The prison of language cannot be broken out of; there is no-where to go.

The logician Alfred Tarski demonstrated how, for a reasonably simple language system, paradoxes can be avoided. The crucial step was his insistence that, when one is talking of the truth or falsity of the sentences in some language, one must carefully distinguish sentences in the language system that is being talked about, the "object language", from sentences in the language system in which talk about the object language is carried out, the "metalanguage". Referring to the paradox involving the card, if we adopt Tarski's recommendation then we must decide whether each sentence on the card is in the language being talked about or in the language in which the talking is being done. If one follows the rule that each of the sentences must be in either the object or the metalanguage but not in both, then neither sentence can both refer to the other and be referred to by the other, and no paradoxes arise. (Chalmers 1999: 229)

Quite understandably explained. I have never cared to look up what Tarski's metalanguage (whence Jakobson admitted deriving his "metalingual" function, as opposed to the designation he used beforehand, "autonymous") was about but am glad to have this explanation.

In the closing decades of the nineteenth century Duhem, along with other notable anti-realists such as Ernst Mach and Wilhelm Ostwald, refused to take the atomic theory literally.
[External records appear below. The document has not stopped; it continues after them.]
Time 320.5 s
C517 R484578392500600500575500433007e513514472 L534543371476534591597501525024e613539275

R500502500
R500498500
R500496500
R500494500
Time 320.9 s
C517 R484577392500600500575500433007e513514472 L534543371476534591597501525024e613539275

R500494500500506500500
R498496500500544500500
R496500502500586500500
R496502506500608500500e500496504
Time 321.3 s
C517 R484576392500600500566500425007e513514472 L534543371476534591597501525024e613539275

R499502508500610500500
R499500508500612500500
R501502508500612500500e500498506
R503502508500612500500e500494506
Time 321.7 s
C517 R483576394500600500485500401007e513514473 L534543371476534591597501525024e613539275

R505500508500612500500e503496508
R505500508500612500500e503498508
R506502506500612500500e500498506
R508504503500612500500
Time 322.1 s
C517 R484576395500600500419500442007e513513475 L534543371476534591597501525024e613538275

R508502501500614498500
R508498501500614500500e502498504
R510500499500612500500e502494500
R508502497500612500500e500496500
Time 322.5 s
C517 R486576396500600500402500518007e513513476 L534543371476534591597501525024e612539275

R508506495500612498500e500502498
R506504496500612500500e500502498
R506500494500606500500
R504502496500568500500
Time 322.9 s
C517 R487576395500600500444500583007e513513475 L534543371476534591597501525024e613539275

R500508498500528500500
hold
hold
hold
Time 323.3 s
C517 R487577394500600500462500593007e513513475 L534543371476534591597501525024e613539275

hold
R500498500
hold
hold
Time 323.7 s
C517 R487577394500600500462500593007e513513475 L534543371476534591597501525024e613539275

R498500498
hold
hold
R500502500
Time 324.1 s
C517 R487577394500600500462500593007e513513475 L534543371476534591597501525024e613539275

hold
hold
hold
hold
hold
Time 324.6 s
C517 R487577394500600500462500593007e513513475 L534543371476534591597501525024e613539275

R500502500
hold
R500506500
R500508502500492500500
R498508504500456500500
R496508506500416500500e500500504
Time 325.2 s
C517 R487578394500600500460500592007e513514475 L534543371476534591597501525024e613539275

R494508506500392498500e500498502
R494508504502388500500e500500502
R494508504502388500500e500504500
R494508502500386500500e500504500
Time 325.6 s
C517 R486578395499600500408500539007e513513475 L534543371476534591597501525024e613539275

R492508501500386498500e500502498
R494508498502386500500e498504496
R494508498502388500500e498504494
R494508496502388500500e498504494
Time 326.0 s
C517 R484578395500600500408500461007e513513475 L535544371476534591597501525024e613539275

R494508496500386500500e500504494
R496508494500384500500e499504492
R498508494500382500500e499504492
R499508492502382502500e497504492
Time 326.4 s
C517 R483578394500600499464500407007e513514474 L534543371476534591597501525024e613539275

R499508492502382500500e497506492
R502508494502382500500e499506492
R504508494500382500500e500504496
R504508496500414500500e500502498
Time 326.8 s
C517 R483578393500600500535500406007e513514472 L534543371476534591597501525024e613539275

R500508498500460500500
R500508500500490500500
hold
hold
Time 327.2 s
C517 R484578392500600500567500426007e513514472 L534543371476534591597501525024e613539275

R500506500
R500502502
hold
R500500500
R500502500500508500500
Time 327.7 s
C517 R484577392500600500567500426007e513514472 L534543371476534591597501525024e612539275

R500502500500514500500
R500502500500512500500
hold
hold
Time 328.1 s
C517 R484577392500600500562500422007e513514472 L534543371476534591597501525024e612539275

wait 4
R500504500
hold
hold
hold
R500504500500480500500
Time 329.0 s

It was their view that unobservable atoms either have no place in science or, if they do, should be treated merely as useful fictions. The vindication of the atomic theory to the satisfaction of the vast majority of scientists (including Mach and Ostwald, but not Duhem) by 1910 is taken by realists to have demonstrated the falsity, and the sterility, of anti-realism. (Chalmers 1999: 237)

Oops the useful fictions proved to be real.